アレクが部屋に入ってきた。彼は妹を見て、興味深そうに覗き込んだ。
「イモウト?」
「そうよ、アレク。あなたの妹よ」
エリアナが言うと、アレクは妹の小さな手を優しく握った。
「名前は?」
カイルが尋ねた。
「ソフィア」
エリアナは即座に答えた。
「ソフィア・アッシュフォード。知恵という意味よ」
カイルは頷いた。
「良い名だ」
ソフィアの誕生は、村全体の喜びとなった。エリアナとカイルの家族は、四人になった。
その夜、エリアナは二人の子供を見つめながら、深い満足感に包まれた。
「幸せね」
エリアナが呟くと、カイルが頷いた。
「ええ。これ以上の幸せはありません」
二人は手を取り合った。
かつて、婚約を破棄されて絶望していた日々。あれは、もう遠い過去だ。今の自分があるのは、あの苦難があったからこそ。
「カイル、ありがとう」
エリアナは夫を見つめた。
「あなたと出会えて、本当に良かった」
「私もです」
カイルはエリアナを抱きしめた。
「あなたと家族を作れたこと。それが、私の人生で最大の幸運です」
窓の外では、月が静かに輝いていた。村は平和に眠り、人々は幸せな夢を見ている。
エリアナは目を閉じた。

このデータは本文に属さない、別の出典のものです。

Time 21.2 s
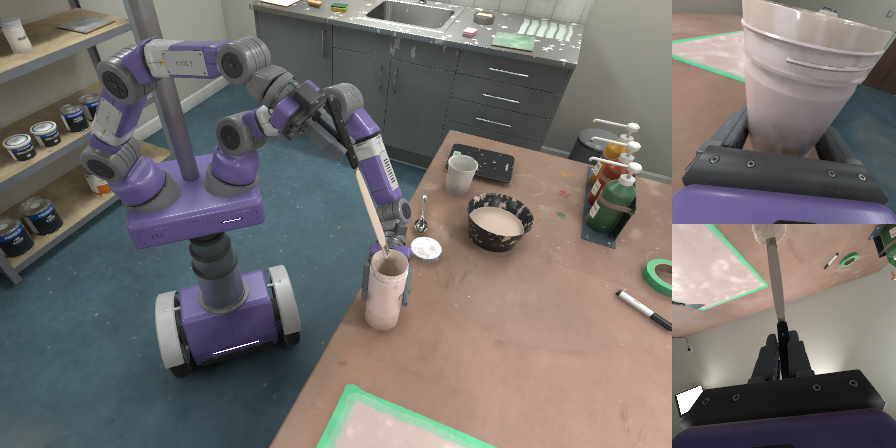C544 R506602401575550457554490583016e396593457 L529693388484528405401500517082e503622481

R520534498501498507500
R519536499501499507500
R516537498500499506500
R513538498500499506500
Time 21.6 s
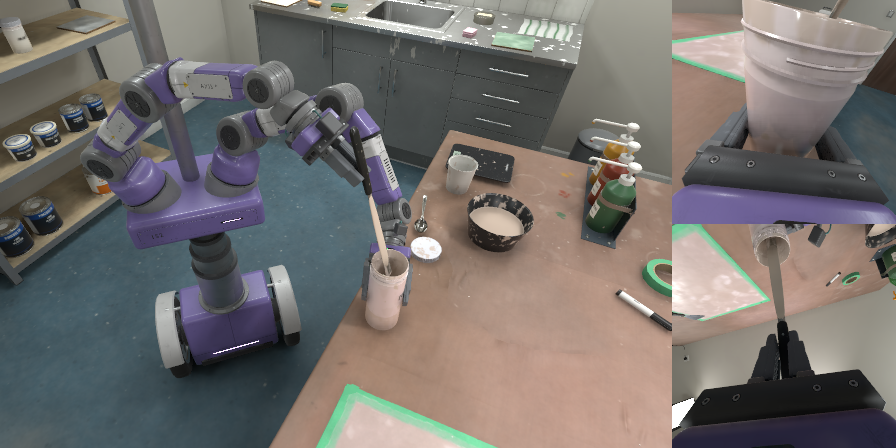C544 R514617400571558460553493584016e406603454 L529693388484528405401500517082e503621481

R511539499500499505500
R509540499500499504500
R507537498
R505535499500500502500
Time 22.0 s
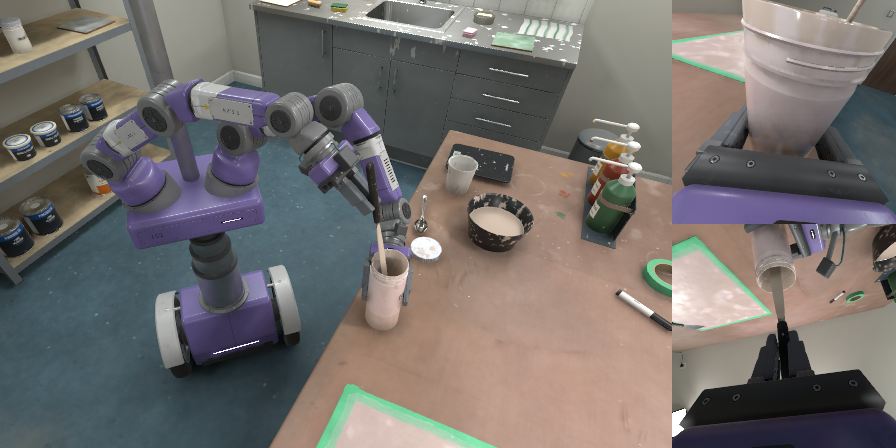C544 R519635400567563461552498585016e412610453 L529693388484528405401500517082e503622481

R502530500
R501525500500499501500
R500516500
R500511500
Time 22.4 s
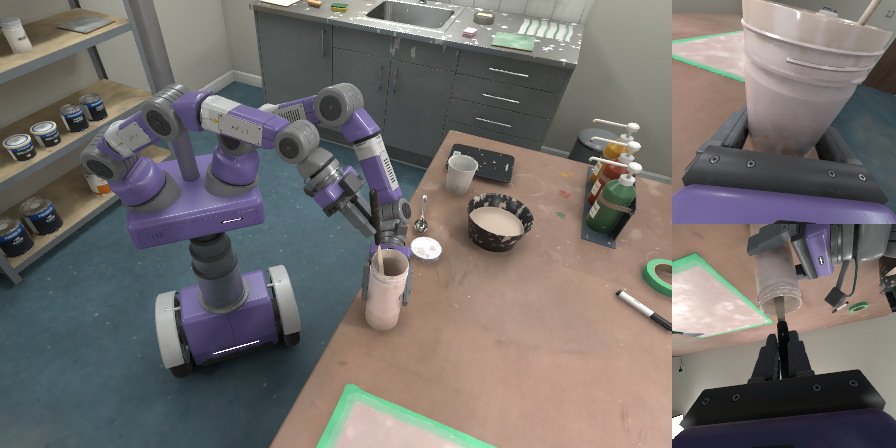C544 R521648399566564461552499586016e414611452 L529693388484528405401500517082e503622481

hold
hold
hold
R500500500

心の中で、静かに誓った。
この幸せを、守り続ける。家族を、村人たちを、そしてこの領地を。全てを愛し、全てを守り続ける。
それが、自分の使命なのだと。
そして、その使命を果たすことこそが、自分の幸せなのだと。
深い安らぎの中で、エリアナは眠りについた。愛する家族に囲まれて。
明日もまた、新しい挑戦が待っている。だが、それも含めて、全てが愛おしかった。
これが、エリアナの選んだ人生だった。